Entre Genève et Lyon

Un petit viron stendhalien, teinté de Dumas, avec son “Voyage dans les Alpes”, pour débouler dans un estanco helvétique au blaze cup of tea : le Windows, à l’hôtel d’Angleterre. Déco rococo, légèrement proustien, avec vue sur le lac, et sur le claque, attendu que ça emballe sec dans le bar du restau, le Leopard (groâ !), le tout avec les recommandations d’un louftingue de l’hôtel voisin : « C’est l’une des meilleures ta-a-a-bles de Genève ». Accent qui godille entre les bosses, « douceméent, c’est tout béon ». Eh bien non, ce n’est pas béon, le zorglub n’avait pas les rustis en face des trous, la bectance ne vaut pas une broque. Entre l’amuse bouche microscopique (c’était quoi, au juste ?), le foie gras dé à coudre planqué sous des feuilles à limaces (indigne de ce nom), les deux lichettes de calamar à la tomate, caoutchouteux et mal assaisonnés, tout cela pour la modique somme de quatre vingt dix euros (!), sans compter le rasteau à 150 € (le moins cher des vins de côtes du Rhône !), on se creuse la penseuse, à l’instar du prétentieux Montebourg, et on se demande si les Suisses ne nous prennent pas pour des agates. Pour les ceusses qui ont le morlingue Cahuzac et le caldé Strauss-Khan, direction le Léopard et les reines de l’asperge, d’Argenteuil ou de Perthuis, histoire de dédier un souvenir ému au créateur de l’Académie de Genève, le calviniste Théodore de Bèze (le bien nommé), afin de prouver que Genève et son jet séminal ne sont pas qu’un vaste luna-park à l’ombre du Mont Blanc, revu et corrigé par la banque, la finance, les tocantes, la grande Lulu et les recettes du père Zobi.

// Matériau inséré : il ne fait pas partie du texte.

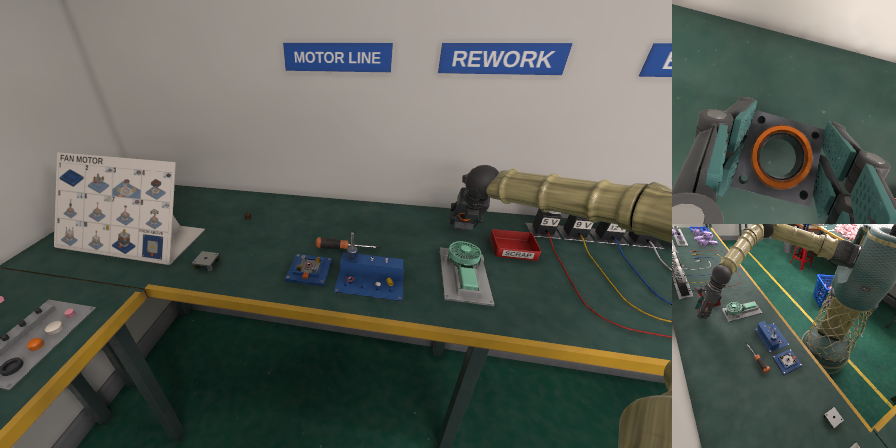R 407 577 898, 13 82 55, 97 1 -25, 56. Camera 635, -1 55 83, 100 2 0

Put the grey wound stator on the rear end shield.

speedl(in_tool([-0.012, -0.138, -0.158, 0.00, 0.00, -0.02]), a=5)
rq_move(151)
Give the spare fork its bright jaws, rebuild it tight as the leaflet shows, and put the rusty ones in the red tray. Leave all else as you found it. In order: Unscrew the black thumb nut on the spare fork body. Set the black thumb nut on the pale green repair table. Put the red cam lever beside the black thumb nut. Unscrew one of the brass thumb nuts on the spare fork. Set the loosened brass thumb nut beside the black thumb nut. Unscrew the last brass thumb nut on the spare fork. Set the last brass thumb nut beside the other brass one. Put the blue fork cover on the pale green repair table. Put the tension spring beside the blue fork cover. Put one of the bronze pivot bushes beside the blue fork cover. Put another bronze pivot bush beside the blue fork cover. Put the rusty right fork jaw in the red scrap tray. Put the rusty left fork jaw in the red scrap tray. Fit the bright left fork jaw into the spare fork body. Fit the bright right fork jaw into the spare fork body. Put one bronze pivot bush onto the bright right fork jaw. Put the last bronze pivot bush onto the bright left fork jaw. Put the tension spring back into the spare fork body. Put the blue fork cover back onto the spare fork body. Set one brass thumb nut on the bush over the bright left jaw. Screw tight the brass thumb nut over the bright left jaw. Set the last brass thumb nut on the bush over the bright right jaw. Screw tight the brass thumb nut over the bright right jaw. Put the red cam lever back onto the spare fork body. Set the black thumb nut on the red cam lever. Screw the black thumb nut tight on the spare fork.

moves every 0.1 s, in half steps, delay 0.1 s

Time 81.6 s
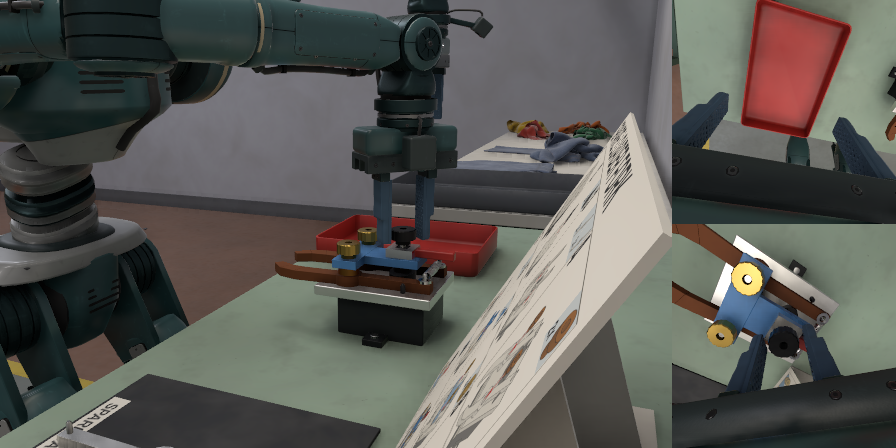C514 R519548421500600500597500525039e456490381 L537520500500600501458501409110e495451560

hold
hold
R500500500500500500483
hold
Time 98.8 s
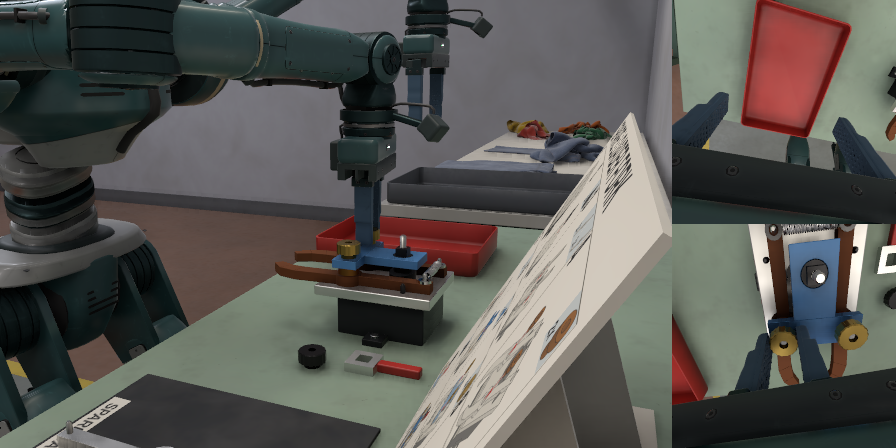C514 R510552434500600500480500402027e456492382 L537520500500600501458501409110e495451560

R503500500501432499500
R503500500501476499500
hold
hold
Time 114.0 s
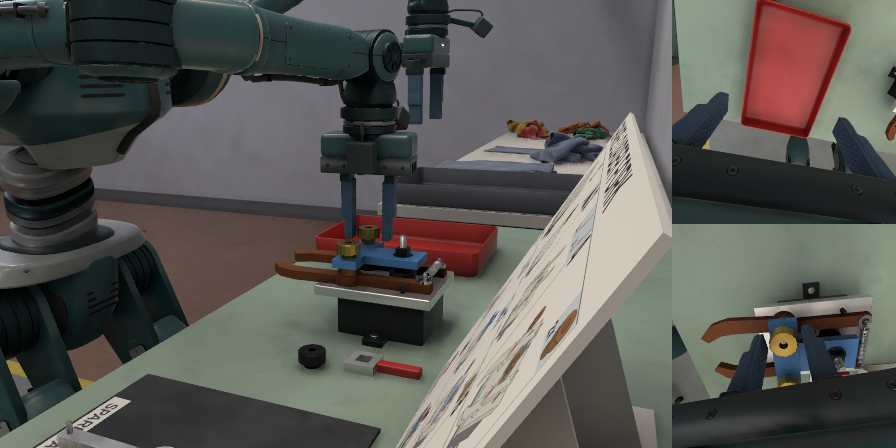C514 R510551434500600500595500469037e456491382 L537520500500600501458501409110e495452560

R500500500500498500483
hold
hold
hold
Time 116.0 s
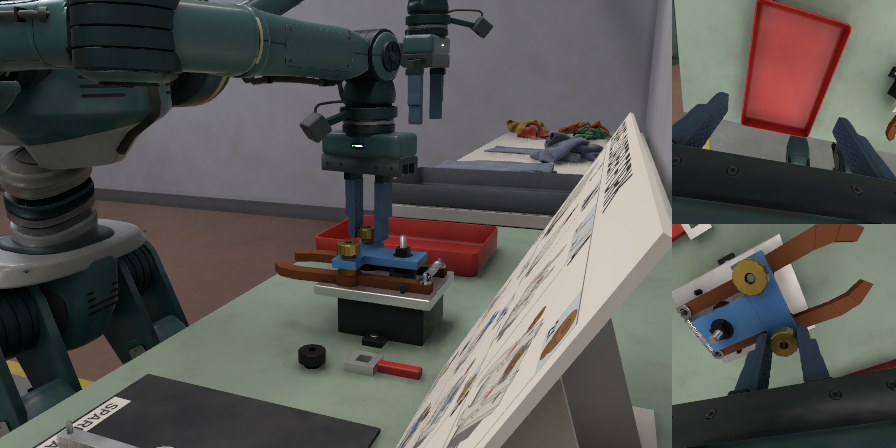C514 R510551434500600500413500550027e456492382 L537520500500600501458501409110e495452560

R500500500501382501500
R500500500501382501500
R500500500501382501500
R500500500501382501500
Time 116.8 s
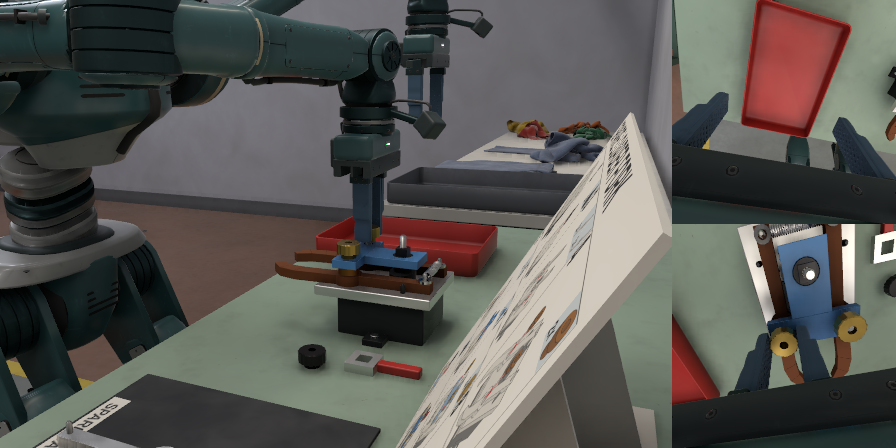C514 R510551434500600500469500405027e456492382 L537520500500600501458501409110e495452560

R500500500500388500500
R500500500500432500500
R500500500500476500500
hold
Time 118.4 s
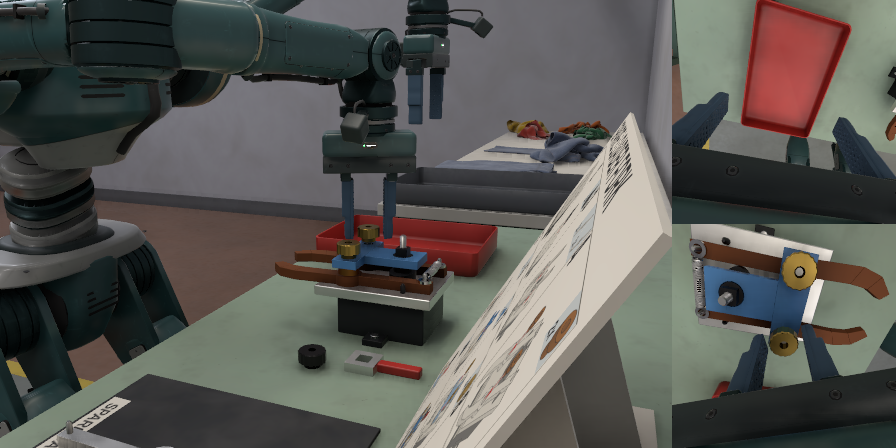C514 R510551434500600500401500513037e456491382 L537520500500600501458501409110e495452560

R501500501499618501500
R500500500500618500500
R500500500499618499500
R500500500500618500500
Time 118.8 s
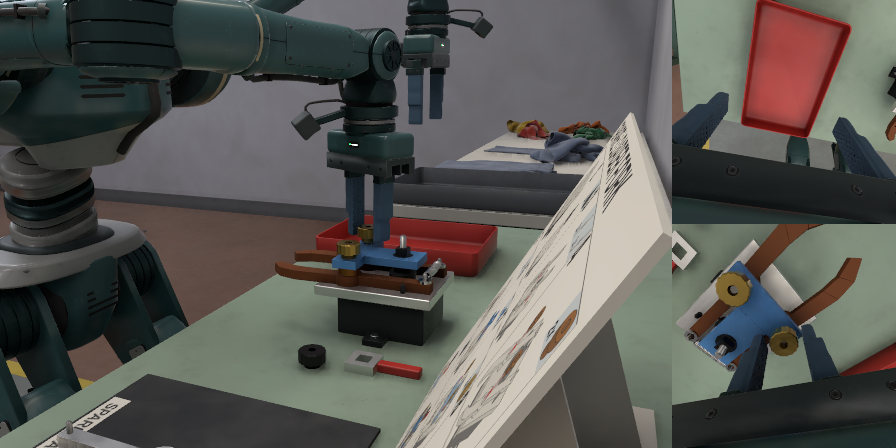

Hôtel d’Angleterre, Windows, Quai du Mont Blanc, 1201 Genève, Suisse, 41 22 906 55 14. Carte : 120 €.
Directo Lugdunum, sans passer par le Blanc de volaille de Vonas, afin de plonger dans une ville éclairée par son Rhône, sa Saône, ses rives florentines, son magnifique Musée des Beaux-Arts, ses femmes nues dignes de Véronèse, ses affreux Soulages, ses Jordaens qui jouent de l’estompe et de l’estampe, son Saint-Just qui meurt d’envie d’envoyer Hollande sur la bascule à charlot. Et là, après avoir englouti une ventrée de Rubens et de Tintoret, on oblique rue Royale, à l’assaut d’une légende gastronomique : la Mère Brazier. Attention les avortons, c’est bas de plafond, on se bigorne la terrine à tous les coins de poutre. Justement, en parlant terrine, le pâté en croûte est un délice, digne du sieur Pacaud (l’Ambroisie à Paris), élève de la Brazier par le passé, exécuté par Mathieu Vianey, un chef comme on les aime, qui, rien que pour ce subtil équilibre veau, canard, truffe et foie gras, mérite ses deux macarons. La suite est impériale. Ris de veau et homard, quenelle de brochet au lissé de cul de jeune fille. Intutile de se décarcasser la boîte à ragoût, c’est fin, goûteux, copieux, onctueux à souhait, digne du grand Ducloux du restaurant Greuze à Tournus. On prend son taf, on tartine des bijoux. Contraste évident avec ce Windows de Genève, emblématique de cette génération de chefs à la noix qui découpe au laser cent petits étrons de ceci et de cela, mêlés d’épices inconnues et de légumes mystérieux, de rhétorique à se mordiller les agobilles, pour nous faire croire que c’est créatif. La cuisine doit avoir le goût de l’opulence et l’opulence du goût. Le produit (!) serinait Loiseau. On aboule du tournevis. L’esthétique de tous ces Braque de la mini portion nous encrasse le thermostat.
La Mère Brazier, 12 rue Royale, 69001 Lyon, 04 78 23 17 20. Menu : 35 €. Carte : 120 €.